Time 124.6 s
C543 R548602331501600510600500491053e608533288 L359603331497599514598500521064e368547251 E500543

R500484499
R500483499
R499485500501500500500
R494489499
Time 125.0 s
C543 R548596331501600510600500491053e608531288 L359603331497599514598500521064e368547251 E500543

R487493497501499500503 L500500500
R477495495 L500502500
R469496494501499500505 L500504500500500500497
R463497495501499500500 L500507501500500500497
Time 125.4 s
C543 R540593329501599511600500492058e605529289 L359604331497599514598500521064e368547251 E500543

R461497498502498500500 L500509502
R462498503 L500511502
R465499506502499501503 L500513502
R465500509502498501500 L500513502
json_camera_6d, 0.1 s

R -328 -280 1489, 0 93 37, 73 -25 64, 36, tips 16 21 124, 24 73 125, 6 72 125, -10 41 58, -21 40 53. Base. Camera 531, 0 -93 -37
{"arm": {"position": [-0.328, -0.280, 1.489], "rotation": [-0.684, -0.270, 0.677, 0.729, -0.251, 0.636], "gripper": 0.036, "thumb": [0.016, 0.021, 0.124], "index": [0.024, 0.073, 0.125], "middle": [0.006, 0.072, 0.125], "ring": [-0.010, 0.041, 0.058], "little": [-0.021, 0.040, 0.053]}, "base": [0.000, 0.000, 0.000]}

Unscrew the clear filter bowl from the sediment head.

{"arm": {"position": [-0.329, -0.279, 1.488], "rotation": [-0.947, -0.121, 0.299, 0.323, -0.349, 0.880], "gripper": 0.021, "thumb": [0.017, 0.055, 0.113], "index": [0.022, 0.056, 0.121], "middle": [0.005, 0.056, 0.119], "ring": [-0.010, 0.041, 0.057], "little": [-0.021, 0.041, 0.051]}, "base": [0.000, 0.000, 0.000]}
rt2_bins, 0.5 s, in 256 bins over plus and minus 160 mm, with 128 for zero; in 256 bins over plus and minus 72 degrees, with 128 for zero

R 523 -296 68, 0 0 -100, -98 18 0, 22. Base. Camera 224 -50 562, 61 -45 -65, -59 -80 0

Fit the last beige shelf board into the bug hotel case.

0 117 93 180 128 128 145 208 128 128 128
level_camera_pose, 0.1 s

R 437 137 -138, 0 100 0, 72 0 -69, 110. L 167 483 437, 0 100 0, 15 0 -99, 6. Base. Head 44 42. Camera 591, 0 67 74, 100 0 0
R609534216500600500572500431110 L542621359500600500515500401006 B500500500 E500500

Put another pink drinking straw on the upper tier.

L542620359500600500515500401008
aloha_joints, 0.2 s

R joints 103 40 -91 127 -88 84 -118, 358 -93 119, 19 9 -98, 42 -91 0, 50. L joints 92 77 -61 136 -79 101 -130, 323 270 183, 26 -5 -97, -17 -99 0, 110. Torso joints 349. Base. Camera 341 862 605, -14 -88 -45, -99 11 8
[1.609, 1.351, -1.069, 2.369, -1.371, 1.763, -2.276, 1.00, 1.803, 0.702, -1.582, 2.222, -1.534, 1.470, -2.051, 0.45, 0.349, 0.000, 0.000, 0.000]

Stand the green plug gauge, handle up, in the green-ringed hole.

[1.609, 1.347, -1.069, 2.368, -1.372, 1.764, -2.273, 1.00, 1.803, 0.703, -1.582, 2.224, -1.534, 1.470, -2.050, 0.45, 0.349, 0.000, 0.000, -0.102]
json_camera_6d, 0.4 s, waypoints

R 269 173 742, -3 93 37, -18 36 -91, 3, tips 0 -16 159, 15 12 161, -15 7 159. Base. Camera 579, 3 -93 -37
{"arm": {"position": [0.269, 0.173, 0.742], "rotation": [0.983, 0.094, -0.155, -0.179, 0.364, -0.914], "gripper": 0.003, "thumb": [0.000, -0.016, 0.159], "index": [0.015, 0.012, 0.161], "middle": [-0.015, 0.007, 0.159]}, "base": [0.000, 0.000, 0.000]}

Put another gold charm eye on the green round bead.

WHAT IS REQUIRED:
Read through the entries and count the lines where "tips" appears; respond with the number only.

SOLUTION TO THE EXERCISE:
2